Instructional designers have to consider that instructors “take on a lot of risk,” and if a course fails, it could impact their tenure application or adjunct status, Salinas added. “Instructional designers have to understand that and … coach them through the process. If they are reluctant, then you have to be there for encouragement, especially.”
Status Boost
For the past five years, Sullivan University has required instructors to collaborate with instructional designers to develop online courses; the designers serve as the project managers and the professors function as the subject-matter experts. Instructors also are paid for the additional work.

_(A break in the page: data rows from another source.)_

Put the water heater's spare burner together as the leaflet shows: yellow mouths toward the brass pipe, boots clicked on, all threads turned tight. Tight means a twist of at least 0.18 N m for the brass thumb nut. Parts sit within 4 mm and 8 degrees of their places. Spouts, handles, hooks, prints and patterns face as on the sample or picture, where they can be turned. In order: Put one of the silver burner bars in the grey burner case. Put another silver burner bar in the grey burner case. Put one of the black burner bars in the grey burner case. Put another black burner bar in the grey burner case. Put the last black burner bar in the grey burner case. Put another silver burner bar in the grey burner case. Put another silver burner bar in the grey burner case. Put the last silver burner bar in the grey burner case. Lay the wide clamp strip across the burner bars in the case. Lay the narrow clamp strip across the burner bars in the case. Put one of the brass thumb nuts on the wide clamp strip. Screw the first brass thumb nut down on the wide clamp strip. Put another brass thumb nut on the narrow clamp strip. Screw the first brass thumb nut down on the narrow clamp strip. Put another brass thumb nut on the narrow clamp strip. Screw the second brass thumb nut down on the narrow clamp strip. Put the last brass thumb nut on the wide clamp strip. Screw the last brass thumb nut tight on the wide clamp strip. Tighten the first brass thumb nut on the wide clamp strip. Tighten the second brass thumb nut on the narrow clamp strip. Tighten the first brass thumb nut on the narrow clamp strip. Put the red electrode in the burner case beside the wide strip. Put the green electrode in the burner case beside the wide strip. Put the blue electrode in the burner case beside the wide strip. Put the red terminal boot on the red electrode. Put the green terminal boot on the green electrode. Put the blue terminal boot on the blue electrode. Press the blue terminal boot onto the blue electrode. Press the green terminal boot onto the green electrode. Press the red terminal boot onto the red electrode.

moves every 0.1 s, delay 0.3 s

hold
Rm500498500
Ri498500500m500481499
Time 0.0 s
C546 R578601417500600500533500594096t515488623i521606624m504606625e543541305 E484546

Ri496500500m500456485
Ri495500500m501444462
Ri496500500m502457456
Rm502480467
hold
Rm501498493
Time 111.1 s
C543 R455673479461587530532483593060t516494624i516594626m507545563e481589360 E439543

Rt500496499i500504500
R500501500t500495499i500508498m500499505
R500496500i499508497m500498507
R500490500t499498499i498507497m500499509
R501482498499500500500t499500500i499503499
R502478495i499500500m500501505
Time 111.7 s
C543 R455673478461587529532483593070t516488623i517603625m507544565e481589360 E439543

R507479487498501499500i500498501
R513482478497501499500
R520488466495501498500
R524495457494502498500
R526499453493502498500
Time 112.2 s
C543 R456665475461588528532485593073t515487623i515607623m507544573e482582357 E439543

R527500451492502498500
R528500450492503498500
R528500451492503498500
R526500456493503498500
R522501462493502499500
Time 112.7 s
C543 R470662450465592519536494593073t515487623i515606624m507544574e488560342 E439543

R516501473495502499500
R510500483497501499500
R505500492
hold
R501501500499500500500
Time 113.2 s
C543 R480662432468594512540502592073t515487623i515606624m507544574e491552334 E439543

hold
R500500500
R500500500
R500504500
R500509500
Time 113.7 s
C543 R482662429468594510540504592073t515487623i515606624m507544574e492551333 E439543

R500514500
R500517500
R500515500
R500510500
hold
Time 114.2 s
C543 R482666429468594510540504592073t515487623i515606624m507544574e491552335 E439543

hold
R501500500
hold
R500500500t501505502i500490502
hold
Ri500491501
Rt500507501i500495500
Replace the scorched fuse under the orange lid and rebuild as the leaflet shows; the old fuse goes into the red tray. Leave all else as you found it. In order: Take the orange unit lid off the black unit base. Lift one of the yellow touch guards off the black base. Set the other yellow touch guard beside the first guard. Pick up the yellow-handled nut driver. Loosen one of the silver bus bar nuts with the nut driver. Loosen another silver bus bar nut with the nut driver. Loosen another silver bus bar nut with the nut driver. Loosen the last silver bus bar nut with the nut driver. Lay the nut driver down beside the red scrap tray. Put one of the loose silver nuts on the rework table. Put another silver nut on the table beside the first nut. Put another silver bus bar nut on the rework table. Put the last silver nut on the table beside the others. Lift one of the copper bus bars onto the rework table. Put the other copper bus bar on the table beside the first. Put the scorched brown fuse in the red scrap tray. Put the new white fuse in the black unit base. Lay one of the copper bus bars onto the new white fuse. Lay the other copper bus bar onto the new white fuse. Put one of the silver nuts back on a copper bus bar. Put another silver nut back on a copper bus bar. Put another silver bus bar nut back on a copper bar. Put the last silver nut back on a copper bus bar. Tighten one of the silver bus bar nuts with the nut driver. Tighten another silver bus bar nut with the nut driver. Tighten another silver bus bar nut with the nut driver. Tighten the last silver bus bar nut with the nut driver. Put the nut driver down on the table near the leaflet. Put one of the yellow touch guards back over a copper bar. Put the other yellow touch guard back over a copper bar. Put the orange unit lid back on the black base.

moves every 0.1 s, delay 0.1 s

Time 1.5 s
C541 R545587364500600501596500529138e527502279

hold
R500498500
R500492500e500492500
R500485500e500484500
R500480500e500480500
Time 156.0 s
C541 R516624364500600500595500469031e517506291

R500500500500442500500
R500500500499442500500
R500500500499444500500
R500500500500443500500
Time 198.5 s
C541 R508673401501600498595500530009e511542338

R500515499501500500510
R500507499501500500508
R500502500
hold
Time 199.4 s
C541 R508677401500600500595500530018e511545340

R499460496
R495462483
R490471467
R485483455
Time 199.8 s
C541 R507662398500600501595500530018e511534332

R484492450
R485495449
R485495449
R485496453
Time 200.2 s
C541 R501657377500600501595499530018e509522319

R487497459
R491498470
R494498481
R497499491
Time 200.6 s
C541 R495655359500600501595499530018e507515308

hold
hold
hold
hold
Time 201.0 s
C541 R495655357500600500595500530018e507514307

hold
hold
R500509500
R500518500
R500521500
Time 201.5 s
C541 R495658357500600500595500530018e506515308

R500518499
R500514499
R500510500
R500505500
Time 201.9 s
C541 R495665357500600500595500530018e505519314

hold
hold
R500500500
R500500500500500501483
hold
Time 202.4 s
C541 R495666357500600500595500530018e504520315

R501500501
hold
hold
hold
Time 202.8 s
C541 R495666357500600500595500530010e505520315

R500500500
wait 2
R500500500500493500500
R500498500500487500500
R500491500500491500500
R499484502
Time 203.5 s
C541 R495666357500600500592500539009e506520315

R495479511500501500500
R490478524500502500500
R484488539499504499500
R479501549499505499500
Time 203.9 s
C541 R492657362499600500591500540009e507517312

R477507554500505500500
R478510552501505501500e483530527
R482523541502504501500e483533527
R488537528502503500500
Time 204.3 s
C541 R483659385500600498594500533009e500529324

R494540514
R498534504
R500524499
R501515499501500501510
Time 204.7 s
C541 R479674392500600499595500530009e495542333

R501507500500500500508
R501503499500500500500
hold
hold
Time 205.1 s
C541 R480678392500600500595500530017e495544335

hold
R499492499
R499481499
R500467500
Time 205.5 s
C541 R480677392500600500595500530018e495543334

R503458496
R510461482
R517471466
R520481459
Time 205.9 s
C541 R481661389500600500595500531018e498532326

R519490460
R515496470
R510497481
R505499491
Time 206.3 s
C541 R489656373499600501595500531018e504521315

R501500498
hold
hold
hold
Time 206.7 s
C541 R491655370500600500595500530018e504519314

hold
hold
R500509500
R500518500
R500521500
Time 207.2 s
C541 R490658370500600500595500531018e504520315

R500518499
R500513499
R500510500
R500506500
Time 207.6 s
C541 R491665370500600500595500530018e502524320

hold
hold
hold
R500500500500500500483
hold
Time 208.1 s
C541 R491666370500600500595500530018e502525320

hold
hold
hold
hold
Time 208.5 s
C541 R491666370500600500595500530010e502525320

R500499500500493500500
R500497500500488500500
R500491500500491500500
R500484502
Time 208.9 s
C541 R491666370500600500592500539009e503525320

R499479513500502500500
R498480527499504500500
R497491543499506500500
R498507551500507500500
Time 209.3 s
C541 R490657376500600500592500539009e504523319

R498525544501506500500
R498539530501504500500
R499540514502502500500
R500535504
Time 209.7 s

“The faculty is responsible for the course content and assessment, but they aren’t burdened with having to construct the course in the learning management system,” Piña said. “It’s less work for the faculty. Once the faculty came through the experience, they loved it,”
Piña also said Sullivan has upgraded the expectations of instructional designers, who all must have at least a master’s degree.
At some institutions, instructional designers fall under the information technology department, but at Akron, they report to a dean. “We can say we have your best interests at heart,” Kaufman said. “We want faculty to see us as a partner; that is super important.”
Kim predicts that as educators who have experience in learning science and pedagogy move into leadership roles, more instructional designers will be hired.
“We should celebrate that online education is getting better, and it’s leading residential education in a lot of ways,” he said. But, he added, “the benefits are not easily apportioned.”